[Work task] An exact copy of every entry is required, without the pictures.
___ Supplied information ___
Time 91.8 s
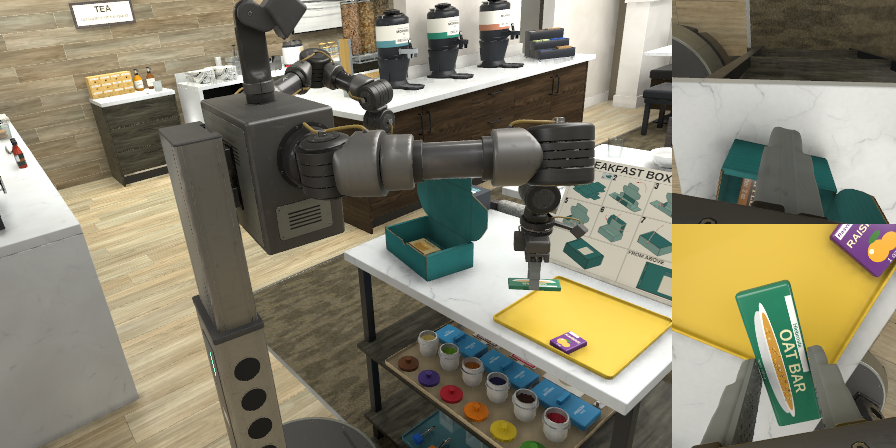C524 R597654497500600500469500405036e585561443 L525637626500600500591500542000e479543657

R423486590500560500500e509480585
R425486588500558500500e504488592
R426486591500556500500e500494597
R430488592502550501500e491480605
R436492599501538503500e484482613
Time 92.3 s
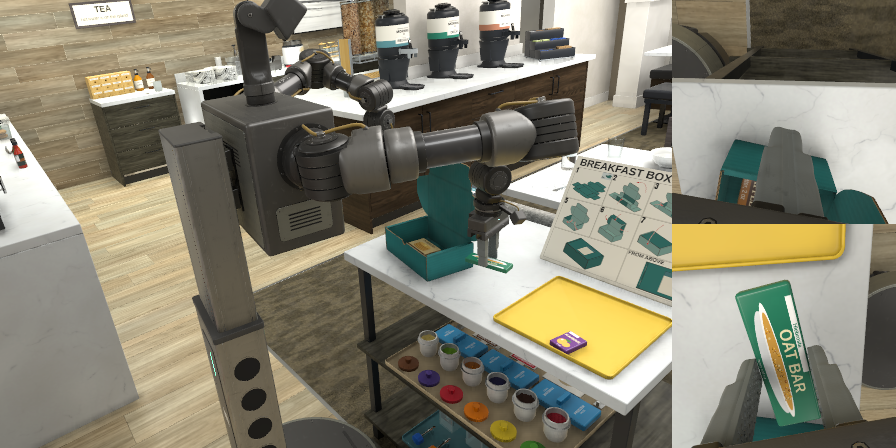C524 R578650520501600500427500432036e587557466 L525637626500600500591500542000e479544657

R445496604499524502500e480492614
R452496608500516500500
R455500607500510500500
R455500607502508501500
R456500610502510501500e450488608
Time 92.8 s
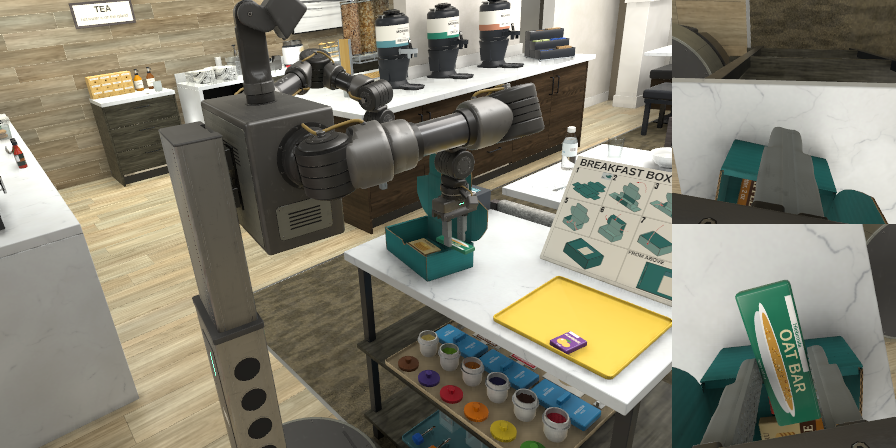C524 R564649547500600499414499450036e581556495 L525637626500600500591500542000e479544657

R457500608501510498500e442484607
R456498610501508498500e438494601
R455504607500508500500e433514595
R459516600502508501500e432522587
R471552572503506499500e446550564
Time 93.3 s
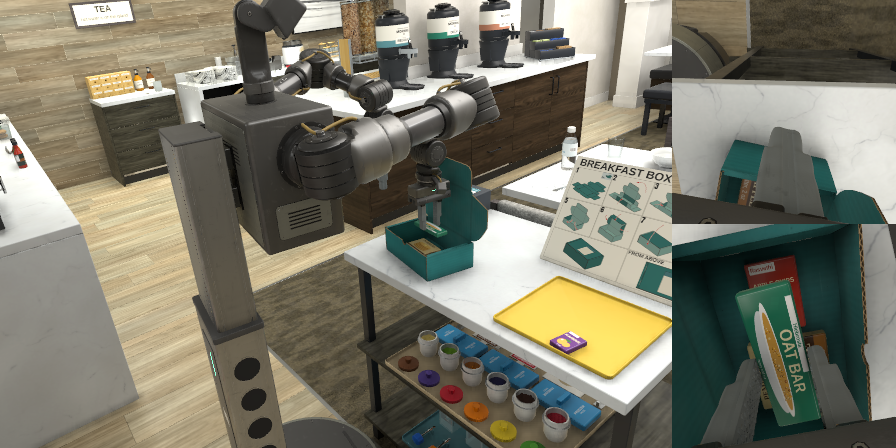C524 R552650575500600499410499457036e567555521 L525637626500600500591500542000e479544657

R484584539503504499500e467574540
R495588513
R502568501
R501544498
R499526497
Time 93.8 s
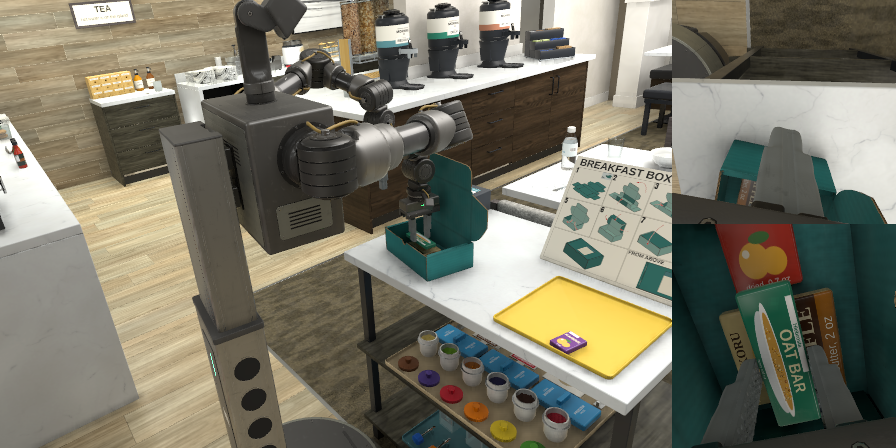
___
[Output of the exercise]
Time 91.8 s
C524 R597654497500600500469500405036e585561443 L525637626500600500591500542000e479543657

R423486590500560500500e509480585
R425486588500558500500e504488592
R426486591500556500500e500494597
R430488592502550501500e491480605
R436492599501538503500e484482613
Time 92.3 s
C524 R578650520501600500427500432036e587557466 L525637626500600500591500542000e479544657

R445496604499524502500e480492614
R452496608500516500500
R455500607500510500500
R455500607502508501500
R456500610502510501500e450488608
Time 92.8 s
C524 R564649547500600499414499450036e581556495 L525637626500600500591500542000e479544657

R457500608501510498500e442484607
R456498610501508498500e438494601
R455504607500508500500e433514595
R459516600502508501500e432522587
R471552572503506499500e446550564
Time 93.3 s
C524 R552650575500600499410499457036e567555521 L525637626500600500591500542000e479544657

R484584539503504499500e467574540
R495588513
R502568501
R501544498
R499526497
Time 93.8 s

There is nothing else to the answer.